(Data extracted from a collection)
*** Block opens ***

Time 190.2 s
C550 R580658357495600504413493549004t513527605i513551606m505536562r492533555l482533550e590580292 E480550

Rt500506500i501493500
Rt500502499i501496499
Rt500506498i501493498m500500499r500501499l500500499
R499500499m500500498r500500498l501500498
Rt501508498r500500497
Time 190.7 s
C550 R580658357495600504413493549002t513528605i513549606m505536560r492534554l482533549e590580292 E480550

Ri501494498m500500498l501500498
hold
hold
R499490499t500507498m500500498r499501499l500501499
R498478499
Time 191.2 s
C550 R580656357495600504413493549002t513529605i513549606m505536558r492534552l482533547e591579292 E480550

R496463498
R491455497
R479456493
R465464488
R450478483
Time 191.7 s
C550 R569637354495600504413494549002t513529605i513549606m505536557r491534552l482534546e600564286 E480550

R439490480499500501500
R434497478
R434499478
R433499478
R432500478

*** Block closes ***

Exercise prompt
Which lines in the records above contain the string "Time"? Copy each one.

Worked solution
Time 190.2 s
Time 190.7 s
Time 191.2 s
Time 191.7 s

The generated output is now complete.